The technical lesson: shipping weights is no longer enough. It's crucial to publish reproducible pipelines, standard quantization formats, edge runtimes and deployment examples on target hardware so others can validate real performance from day one.
Licenses and adoption: Apache-2.0 as the practical norm
After DeepSeek R1, the community moved toward permissive licenses. Apache-2.0 became the default choice because it reduces legal and technical friction for companies that want to modify, integrate and deploy models in production. Unfamiliar or very restrictive licenses add barriers and slow adoption.
Tradeoffs and technical risks
Latency and variability in MoE: high average efficiency, but greater complexity in queue management and p99 latency.
Training cost vs. inference cost: optimizing a capacity ceiling (MoE teacher) and distilling it is expensive initially but efficient at scale.
Dependence on domestic hardware: it strengthens autonomy, but limited compute availability reported by some players can slow expansion.
Delivering models, infra and reproducible documentation becomes a technical competitive advantage. It's not just who has the best ROC-AUC, but who makes everything work in real conditions.
What this means for your work as a researcher or engineer
If you work on product, prioritize models you can run and maintain: start with 0.5B–30B models and a distillation strategy from a large teacher if you need higher capabilities.

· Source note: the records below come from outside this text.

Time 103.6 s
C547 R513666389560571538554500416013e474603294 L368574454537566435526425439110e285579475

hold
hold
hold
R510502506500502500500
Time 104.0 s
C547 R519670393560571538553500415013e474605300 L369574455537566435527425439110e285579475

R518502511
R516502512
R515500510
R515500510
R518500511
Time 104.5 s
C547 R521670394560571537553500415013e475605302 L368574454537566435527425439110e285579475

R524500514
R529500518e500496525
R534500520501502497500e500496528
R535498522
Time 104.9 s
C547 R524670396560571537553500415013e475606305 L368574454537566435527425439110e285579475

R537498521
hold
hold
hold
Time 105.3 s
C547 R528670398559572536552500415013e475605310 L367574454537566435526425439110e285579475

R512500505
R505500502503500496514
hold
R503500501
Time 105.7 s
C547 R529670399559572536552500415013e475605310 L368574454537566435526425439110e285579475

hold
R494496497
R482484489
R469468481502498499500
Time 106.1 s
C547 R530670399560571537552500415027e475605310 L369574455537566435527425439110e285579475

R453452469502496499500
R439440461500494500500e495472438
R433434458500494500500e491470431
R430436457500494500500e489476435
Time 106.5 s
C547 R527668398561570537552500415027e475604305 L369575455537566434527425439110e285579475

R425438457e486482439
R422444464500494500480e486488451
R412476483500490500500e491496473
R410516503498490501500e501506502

If you're a researcher, explore MoE but don't ignore systems engineering: routing, balancing, quantization and testing on target hardware are as important as architecture.

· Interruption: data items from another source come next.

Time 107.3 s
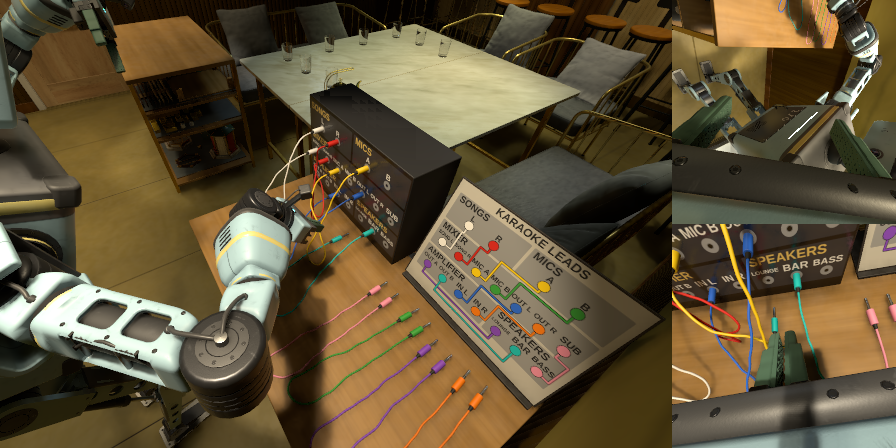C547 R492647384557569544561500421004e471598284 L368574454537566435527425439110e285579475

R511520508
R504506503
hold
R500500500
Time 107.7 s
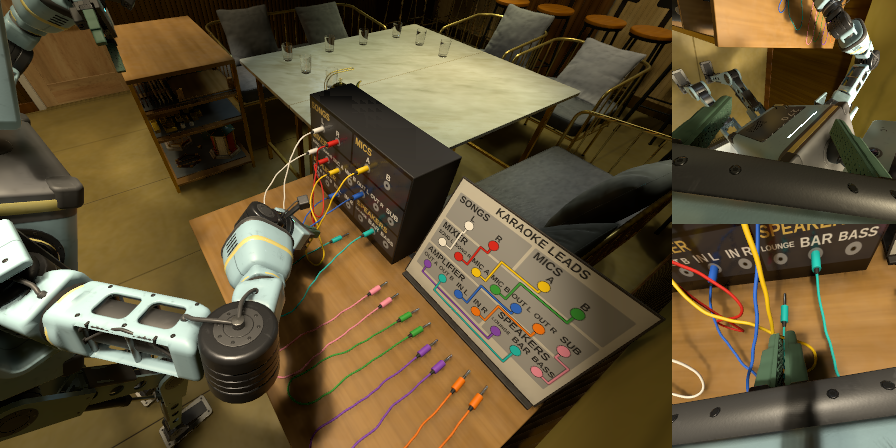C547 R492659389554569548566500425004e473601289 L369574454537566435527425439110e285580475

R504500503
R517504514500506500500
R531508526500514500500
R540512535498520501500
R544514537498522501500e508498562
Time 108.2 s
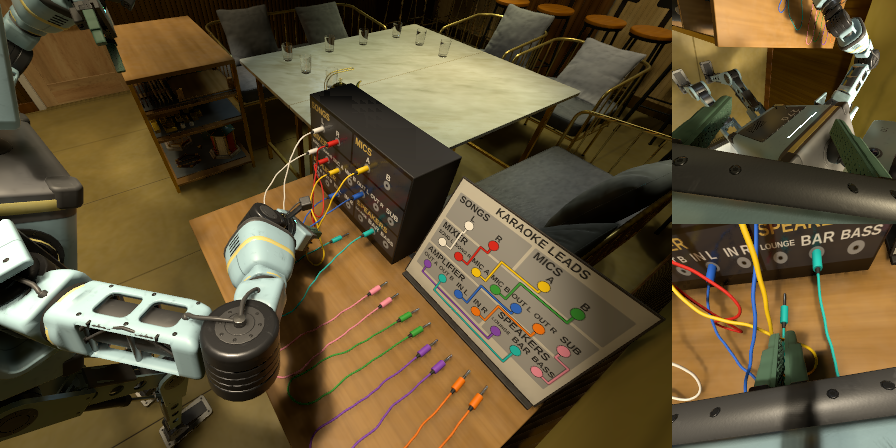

If you handle policy or procurement, value stacks that include reproducibility, permissive licenses (Apache-2.0) and day-zero support on target hardware to reduce adoption risk.
Final reflection
The story unfolding in China isn't a technical monologue about raw performance. It's a conversation between architecture, compute economics and real operations. In practice, that means open architectures, modal diversification and integration with domestic hardware are not just local tactics: they're strategies to make AI usable, sustainable and governable in the real world.